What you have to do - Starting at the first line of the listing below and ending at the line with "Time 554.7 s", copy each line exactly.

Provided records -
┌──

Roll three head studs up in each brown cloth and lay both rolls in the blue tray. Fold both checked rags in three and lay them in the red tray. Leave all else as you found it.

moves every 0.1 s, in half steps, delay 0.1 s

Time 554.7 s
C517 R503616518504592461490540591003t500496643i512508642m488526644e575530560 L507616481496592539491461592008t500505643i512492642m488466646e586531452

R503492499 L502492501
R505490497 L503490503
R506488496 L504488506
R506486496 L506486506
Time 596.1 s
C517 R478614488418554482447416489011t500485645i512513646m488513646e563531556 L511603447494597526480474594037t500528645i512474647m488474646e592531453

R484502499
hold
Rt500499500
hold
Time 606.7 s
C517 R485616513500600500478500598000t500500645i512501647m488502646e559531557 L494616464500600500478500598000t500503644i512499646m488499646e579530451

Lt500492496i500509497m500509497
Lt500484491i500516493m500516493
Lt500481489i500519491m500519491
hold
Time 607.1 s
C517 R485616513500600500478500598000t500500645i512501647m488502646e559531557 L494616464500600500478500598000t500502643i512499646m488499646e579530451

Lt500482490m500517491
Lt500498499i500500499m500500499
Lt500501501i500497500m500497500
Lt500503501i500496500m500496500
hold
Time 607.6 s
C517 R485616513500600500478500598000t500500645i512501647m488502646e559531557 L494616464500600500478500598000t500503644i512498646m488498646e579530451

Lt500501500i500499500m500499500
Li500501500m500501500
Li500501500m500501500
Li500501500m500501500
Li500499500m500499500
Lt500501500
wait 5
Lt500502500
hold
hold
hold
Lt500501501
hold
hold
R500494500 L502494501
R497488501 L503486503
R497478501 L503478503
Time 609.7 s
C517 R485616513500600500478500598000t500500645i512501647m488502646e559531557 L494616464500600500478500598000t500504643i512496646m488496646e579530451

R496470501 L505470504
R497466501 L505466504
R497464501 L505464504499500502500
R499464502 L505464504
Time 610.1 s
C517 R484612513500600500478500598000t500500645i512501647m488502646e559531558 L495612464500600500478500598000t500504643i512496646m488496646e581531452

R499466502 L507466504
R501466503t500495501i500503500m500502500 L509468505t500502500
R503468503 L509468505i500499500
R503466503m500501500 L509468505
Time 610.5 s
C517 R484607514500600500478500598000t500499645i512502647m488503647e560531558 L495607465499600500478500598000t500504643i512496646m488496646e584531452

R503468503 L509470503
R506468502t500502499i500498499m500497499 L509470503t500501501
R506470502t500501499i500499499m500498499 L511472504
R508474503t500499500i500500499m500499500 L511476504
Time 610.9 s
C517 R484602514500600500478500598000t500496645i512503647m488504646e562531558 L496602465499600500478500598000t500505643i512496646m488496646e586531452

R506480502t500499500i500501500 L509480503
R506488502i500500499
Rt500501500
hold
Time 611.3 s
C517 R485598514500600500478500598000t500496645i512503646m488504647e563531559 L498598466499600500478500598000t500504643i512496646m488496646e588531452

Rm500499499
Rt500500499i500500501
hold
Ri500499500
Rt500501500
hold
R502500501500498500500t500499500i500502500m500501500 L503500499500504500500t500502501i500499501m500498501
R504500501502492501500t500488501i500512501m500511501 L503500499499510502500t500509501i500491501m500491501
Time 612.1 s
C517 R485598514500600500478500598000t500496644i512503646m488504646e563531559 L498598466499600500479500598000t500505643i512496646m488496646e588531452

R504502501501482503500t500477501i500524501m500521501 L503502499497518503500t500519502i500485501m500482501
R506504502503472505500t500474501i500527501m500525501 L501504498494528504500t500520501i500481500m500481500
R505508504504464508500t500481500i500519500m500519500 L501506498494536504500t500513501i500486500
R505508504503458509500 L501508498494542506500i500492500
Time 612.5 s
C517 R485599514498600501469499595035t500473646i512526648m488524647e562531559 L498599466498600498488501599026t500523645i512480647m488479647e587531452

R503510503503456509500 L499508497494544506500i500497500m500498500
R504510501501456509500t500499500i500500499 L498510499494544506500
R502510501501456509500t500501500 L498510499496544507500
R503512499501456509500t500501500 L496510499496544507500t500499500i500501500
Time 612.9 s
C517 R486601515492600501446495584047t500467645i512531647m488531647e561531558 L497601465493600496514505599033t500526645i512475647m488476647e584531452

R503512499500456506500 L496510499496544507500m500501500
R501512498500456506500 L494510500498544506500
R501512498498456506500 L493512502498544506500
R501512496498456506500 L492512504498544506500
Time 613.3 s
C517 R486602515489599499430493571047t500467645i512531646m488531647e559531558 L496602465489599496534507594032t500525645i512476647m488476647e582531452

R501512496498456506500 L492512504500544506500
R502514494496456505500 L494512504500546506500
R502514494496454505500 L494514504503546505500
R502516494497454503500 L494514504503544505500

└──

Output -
Roll three head studs up in each brown cloth and lay both rolls in the blue tray. Fold both checked rags in three and lay them in the red tray. Leave all else as you found it.

moves every 0.1 s, in half steps, delay 0.1 s

Time 554.7 s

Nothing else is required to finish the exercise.